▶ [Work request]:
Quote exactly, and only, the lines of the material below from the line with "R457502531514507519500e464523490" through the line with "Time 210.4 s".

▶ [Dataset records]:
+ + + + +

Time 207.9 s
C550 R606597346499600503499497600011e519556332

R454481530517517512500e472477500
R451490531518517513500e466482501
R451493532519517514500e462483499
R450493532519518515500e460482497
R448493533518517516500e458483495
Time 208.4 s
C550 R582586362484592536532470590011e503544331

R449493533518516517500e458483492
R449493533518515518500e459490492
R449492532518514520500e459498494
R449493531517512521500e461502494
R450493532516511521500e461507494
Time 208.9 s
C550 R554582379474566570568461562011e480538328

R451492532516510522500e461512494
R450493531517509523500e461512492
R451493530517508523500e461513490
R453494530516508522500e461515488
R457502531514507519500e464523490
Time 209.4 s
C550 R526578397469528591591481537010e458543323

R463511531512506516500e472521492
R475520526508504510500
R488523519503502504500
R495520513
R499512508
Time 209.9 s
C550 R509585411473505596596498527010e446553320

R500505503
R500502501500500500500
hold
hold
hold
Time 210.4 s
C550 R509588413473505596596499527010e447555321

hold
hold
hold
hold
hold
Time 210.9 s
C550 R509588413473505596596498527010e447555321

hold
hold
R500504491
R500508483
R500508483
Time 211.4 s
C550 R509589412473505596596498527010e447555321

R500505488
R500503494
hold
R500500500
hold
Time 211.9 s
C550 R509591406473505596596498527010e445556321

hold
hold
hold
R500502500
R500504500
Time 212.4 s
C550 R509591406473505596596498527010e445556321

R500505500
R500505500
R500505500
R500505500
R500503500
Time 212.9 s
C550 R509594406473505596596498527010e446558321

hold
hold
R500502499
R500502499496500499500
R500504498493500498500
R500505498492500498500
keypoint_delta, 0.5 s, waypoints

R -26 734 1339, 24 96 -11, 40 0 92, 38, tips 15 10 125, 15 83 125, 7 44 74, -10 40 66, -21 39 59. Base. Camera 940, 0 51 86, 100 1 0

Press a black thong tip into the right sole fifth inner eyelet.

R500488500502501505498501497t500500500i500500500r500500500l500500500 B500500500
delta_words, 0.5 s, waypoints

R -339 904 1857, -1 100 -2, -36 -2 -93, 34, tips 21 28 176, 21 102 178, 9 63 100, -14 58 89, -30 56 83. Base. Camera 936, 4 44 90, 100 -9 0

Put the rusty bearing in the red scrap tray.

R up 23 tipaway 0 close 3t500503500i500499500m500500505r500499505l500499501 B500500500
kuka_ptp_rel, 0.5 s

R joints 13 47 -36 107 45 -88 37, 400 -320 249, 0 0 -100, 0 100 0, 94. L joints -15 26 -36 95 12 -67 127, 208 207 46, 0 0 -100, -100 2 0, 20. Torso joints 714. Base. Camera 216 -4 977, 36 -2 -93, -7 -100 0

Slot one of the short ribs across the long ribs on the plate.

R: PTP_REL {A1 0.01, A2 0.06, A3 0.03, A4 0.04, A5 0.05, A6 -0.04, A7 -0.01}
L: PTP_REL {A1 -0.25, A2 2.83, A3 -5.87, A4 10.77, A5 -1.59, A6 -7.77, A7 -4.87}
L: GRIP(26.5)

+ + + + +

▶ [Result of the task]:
R457502531514507519500e464523490
Time 209.4 s
C550 R526578397469528591591481537010e458543323

R463511531512506516500e472521492
R475520526508504510500
R488523519503502504500
R495520513
R499512508
Time 209.9 s
C550 R509585411473505596596498527010e446553320

R500505503
R500502501500500500500
hold
hold
hold
Time 210.4 s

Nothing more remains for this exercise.